Sin embargo, las estrellas que brillaban menos eran gatos y gatas dudosos, no necesariamente traidores, pero tenían dudas. En la otra vida decidían si creer o no. Dependiendo de su elección, empezaban a crecer y centellar más, o se apagaban y desaparecían. ¿Qué tipo de estrella seré yo si eligo a los Lunares?

Según sus creencias, cada vez que un gato moría, él tenía que elegir a cuál lugar ir. Donde los Solares, guerreros por naturaleza, sabios que luchaban por lo que creían correcto; o los Lunares. Cazadores misteriosos y valientes, que además de inteligentes se caracterizaban por su gran lealtad.

En caso que eligiera los Solares, su pelaje se volvería de una tonalidad más oscura, y cazaría por siempre en el páramo y bosque sagrado. Y si optaba por los Lunares, su pelaje se aclaraba y viviría al lado de las colinas y pinares, también sagrados.

—Creo en ustedes, los Lunares. Aprecio las habilidades de caza que me han entregado y mi corazón. Cuiden de mi familia. Ustedes han iluminado mi sendero en las malas, y apoyandome en las buenas. Gracias —dijo con voz solemne, mirando las estrellas.

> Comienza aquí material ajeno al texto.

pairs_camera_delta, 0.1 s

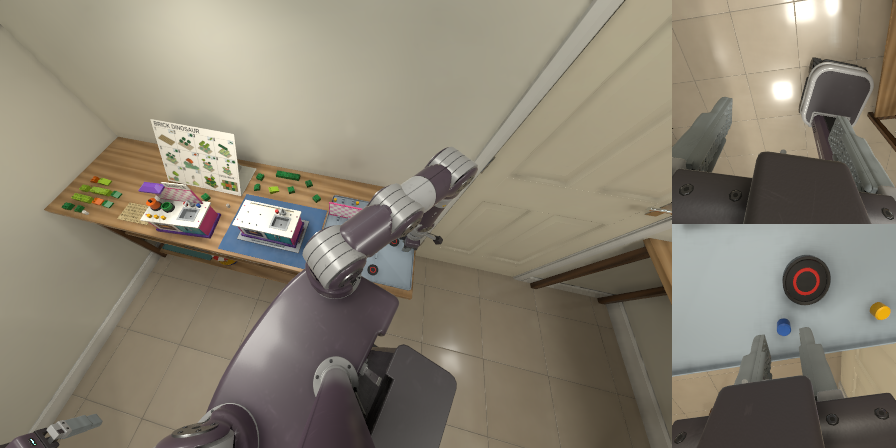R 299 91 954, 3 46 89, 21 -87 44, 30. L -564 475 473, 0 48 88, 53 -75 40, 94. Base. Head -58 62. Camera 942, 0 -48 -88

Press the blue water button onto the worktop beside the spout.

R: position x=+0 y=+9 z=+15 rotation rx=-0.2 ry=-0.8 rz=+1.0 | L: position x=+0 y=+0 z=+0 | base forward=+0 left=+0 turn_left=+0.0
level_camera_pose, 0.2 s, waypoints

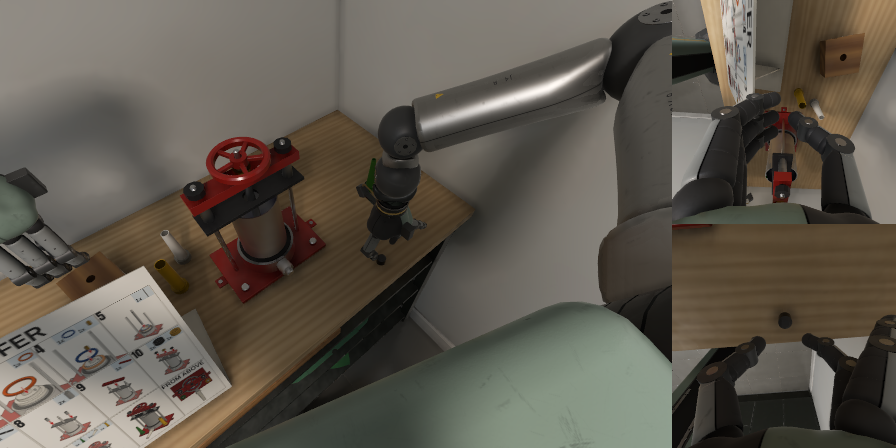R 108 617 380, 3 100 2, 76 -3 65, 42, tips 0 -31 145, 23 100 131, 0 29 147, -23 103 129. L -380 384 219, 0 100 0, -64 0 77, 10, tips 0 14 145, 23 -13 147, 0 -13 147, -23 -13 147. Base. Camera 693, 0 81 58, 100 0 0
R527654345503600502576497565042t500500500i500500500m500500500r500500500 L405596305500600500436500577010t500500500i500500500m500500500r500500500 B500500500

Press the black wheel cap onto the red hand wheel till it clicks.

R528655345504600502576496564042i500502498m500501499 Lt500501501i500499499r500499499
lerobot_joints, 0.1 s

Una vez terminó, Brinco de Conejo agitó sus orejas y caminó lentamente hacia la maternidad. Aquella noche quería dormir junto a sus hijos y pareja.

Tratando de no hacer ruido, se deslizó entre las aulagas y se recostó con cuidado junto a la preciosa reina gris. Sin embargo, sus movimientos no fueron del todo precavidos; y Pequeña Cereza bostezó.

—¿Ya es hora de despertar? —murmuró con los ojos cerrados.

—No, mi pequeña. Vuelve a dormir —maulló en una voz suave.

La cachorra no respondió, simplemente se volvió a acostar y al poco tiempo ya estaba roncando junto a su hermano. Más tranquilo, el felino de ojos anaranjados intentó dormir. Pero por más que trataba, el sueño no acudía. No fue consciente del tiempo que pasó hasta que Resplandor de Niebla también despertara.

—Lamento haberte despertado —se disculpó el guerrero.

—No pasa nada —respondió adormilada su pareja, juntando narices con él—. ¿Por qué no duermes?

—Bueno, yo... —comenzó a balbucear, antes de que Resplandor de Niebla lo detuviera con un movimiento de cola.

—¿Pasó algo?

—Yo...

—Respondeme. ¿Pasó algo? —gruñó la reina.

Entonces Brinco de Conejo se dio cuenta que no había escapatoria. Era muy astuta. Tenía que contarle toda la verdad.

—Hace un tiempo tuve un sueño.  Pequeña Cereza no estaba, y habían plumas por todas partes. Después, Zarpa Escurridiza encontró en el bosque un ratón muerto encercado en musgo y plumas. Las mismas que soñé —tiritó al recordar—. Y hoy en la tarde, vi otra presa muerta. Pero solo rodeada por plumas grises. Y hablé con Ala de Guijarro —con el pecho apretado por la mentira, continuó—. Le conté toda la verdad.

Resplandor de Niebla frunció la nariz.

—¿Cuál?

—La de tu relación con Paso de Búho.

En vez de darle un buen zarpazo en la oreja (más o menos lo que Brinco de Conejo imaginaba) Resplandor de Niebla se mantuvo callada. Y cuando habló, su voz no era molesta, sino nerviosa, como la de un cachorro que le admite a su madre que hizo algo mal.

—¿Qué vamos a hacer...?

El felino de ojos anaranjados suspiró.

—No lo sé. No podemos hablar con él en una Reunión como si fuese la cosa más normal del mundo, ni podemos ir a su territorio, pero podríamos...

—No.

Brinco de Conejo parpadeó.

—¿Qué dijiste?

—No. Debemos hacer otra cosa —su hermosa mirada verde estaba clavada en la suya—. Marcharnos.